FDA and NOAA continue to monitor the Gulf, and Cianci said they have not found merit in any reports of tainted seafood. But many environmental groups are carrying out their own sampling and gathering results from independent labs, citing stories of fishermen finding tarballs in fishing nets.
Lower Mississippi Riverkeeper Paul Orr, working with technical adviser and chemist Wilma Subra and the Louisiana Environmental Action Network, has collected samples from the west edge of the oil spill's damage all the way to the Louisiana-Mississippi border. On Monday, Orr released data on oysters, blue crab, mussels, shrimp and other seafood showing levels of PAHs and petroleum hydrocarbons.
He has not compared the data to any standards of safe levels because he said just finding any standards on total petroleum hydrocarbons has proved difficult. According to Subra, FDA has no established level of concern for total petroleum hydrocarbons.
"I don't think we've really had to deal with having very much petroleum contamination in seafood before," Orr said. "I don't think [FDA was] prepared for dealing with something like this. I don't think many of us were prepared for something like this."
Orr said the seafood looked "perfect" when collected. Because of this, environmental groups say they want federal agencies to abandon the practice of performing a sensory test, or what Brabeck calls a "sniff test," as a first step to test for contamination.

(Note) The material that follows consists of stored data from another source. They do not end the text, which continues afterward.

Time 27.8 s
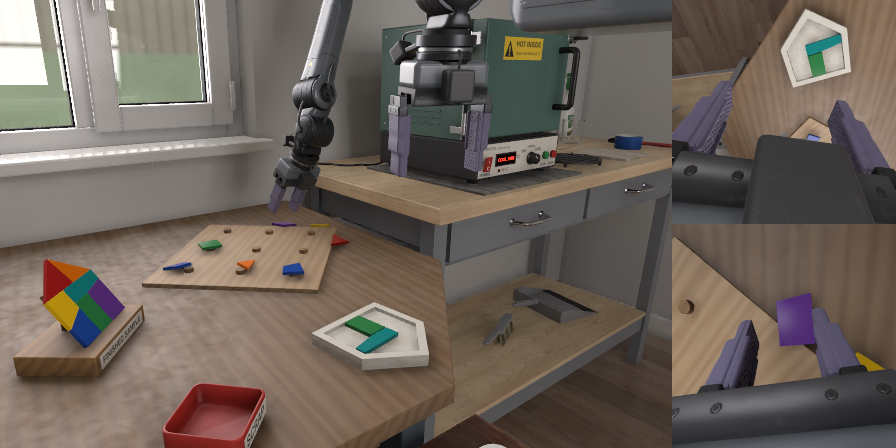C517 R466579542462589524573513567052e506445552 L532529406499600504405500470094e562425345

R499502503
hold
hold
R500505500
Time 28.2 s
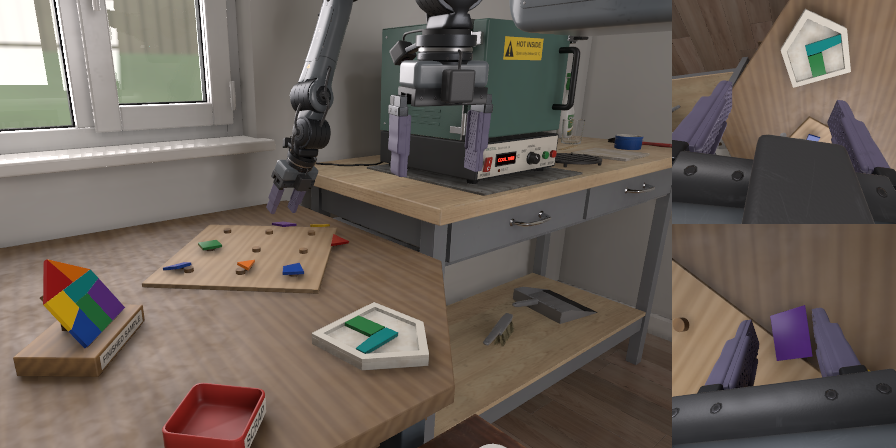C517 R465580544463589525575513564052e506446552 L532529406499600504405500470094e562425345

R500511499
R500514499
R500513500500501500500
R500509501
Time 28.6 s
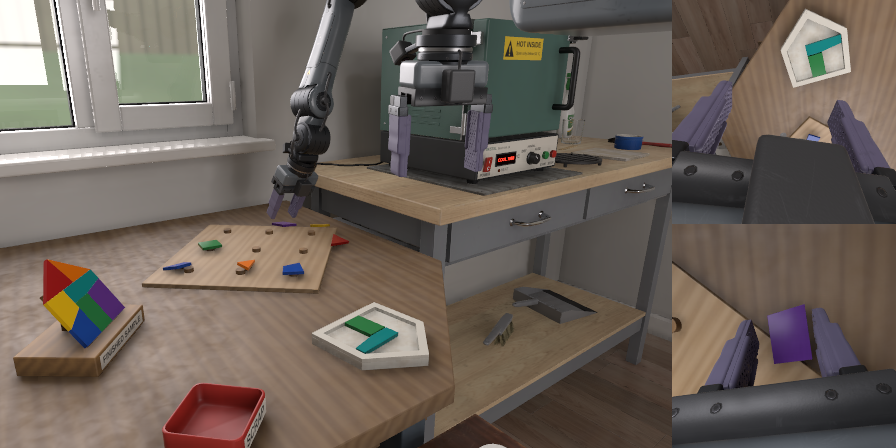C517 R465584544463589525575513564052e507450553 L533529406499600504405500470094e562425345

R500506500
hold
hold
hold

"It's crazy to me that that's actually considered the legitimate form of testing," Brabeck said.
A panel of NOAA experts observes and sniffs the seafood samples sent in from states, and if the samples pass the test, they are sent off to an FDA lab for chemical analyses of composite tissue samples. If the samples pass those chemical tests, the area from which they came can be reopened for fishing.
The Louisiana Bucket Brigade has taken a different strategy with its sampling. Started 10 years ago to test pollution from refineries, the brigade is now handing out sampling kits to residents to test seafood, air and water. Residents collect samples, wrap them in foil or put them in a nonreactive container, and ship them off in bags to a certified lab. The Bucket Brigade then interprets the data for residents.
"It's trying to get the community ... to sample what they think needs to be sampled," Brabeck said, adding that it also gives a voice to the communities that have been affected by the spill.
The local knowledge is key, Brabeck said.
"These people have been there for generations, a lot of these people six generations of fishing," he said. "These guys, they know what their environment looks like. They know what their water looks like before and after the spill."